Published online by Cambridge University Press: 31 January 2011
Robert N. Hall, born in New Haven, Connecticut in 1919, joined General Electric's Research and Development Center after graduating from the California Institute of Technology. In 1962, having realized that a semiconductor junction could support population inversion, Hall built the first semiconductor injection laser. This device, based on a specially designed p-n junction, operated when an electric current injected the electrons directly into the junction, thus allowing for highly efficient generation of coherent light from a compact source. Today, diode lasers based on Hall's original idea are used, among other places, in CD and DVD players, laser printers, and fiber-optic communication systems.

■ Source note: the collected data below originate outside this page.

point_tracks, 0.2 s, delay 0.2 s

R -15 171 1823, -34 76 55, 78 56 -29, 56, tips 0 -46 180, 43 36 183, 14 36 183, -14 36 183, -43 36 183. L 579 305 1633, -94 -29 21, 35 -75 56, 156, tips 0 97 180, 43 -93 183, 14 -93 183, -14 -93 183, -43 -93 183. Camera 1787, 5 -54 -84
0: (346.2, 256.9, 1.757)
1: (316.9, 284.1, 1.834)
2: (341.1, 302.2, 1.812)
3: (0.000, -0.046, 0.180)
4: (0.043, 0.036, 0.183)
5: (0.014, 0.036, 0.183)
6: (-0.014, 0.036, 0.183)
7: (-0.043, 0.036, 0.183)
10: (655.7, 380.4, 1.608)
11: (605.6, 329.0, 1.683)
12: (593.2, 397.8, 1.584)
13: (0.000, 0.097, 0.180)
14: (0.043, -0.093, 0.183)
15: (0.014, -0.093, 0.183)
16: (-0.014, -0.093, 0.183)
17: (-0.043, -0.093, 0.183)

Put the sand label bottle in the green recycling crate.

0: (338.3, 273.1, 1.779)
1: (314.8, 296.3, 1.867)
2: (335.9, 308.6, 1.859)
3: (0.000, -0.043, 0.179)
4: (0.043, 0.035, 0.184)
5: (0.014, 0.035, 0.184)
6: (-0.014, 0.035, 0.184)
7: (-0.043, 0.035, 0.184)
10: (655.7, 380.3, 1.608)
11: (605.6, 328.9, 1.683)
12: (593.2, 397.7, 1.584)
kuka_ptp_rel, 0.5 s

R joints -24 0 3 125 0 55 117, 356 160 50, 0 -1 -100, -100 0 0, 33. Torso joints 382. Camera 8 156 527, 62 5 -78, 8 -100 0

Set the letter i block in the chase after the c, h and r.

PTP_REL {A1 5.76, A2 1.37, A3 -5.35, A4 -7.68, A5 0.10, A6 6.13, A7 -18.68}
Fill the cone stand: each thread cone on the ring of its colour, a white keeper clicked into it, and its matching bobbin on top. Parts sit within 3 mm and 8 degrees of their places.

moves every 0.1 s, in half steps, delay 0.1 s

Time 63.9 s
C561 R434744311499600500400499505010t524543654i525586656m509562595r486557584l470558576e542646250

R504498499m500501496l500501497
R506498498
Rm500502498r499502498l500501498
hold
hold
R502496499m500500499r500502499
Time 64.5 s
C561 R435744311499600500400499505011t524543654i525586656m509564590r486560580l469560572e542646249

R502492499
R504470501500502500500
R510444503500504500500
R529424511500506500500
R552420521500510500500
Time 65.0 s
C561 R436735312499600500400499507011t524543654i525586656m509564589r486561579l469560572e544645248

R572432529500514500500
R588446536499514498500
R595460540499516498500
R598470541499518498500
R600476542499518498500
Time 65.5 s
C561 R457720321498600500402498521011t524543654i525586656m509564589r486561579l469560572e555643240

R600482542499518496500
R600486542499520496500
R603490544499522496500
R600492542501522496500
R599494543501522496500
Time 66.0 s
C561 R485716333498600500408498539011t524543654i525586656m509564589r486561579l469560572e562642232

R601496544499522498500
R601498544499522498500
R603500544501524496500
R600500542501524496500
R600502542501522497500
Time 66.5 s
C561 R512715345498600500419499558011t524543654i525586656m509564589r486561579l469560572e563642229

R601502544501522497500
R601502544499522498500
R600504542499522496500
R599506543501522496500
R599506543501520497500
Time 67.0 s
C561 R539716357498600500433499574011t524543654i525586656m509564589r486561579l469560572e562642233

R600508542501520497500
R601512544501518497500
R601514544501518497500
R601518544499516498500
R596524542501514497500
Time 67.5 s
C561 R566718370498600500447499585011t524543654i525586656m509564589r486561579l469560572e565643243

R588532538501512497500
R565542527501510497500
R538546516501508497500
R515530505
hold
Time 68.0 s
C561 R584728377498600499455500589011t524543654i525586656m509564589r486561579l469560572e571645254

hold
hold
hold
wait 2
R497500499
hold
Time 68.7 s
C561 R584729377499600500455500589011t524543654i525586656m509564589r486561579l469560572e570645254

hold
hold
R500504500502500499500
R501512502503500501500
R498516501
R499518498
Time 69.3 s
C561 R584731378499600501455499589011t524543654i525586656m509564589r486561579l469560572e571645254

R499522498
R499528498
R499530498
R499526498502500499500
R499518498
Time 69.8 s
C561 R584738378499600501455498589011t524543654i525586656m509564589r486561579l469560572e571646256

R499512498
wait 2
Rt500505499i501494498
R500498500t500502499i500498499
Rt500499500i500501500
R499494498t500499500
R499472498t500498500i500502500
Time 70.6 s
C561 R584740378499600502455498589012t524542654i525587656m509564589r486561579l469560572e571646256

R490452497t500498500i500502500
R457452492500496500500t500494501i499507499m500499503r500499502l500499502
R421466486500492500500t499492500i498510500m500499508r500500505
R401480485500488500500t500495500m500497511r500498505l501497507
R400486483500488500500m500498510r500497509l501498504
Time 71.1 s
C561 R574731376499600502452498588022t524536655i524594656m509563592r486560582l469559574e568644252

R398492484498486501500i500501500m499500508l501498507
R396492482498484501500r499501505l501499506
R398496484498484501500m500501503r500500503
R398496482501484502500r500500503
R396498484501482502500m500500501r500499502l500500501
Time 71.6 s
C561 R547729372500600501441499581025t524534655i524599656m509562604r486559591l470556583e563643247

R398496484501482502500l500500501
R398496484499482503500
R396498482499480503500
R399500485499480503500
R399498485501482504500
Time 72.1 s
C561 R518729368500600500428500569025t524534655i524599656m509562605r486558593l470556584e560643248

In this chapter we describe the basic features of the beam of light emitted by a diode laser, and discuss methods to analyze and manipulate this beam. Collimation and beam-shaping with a pair of cylindrical lenses will be shown to be a simple and flexible method that may be applied not only to diode lasers but also to beams emerging from optical fibers.
Characteristics of diode lasers
A semiconductor diode laser shown schematically in Figure 34.1 consists of a gain layer (only a few ten nanometers thick), surrounded by guiding layers for confining the laser mode. The guiding layers' index of refraction is somewhat greater than that of the surrounding regions (substrate and cladding), thus permitting confinement by total internal reflection.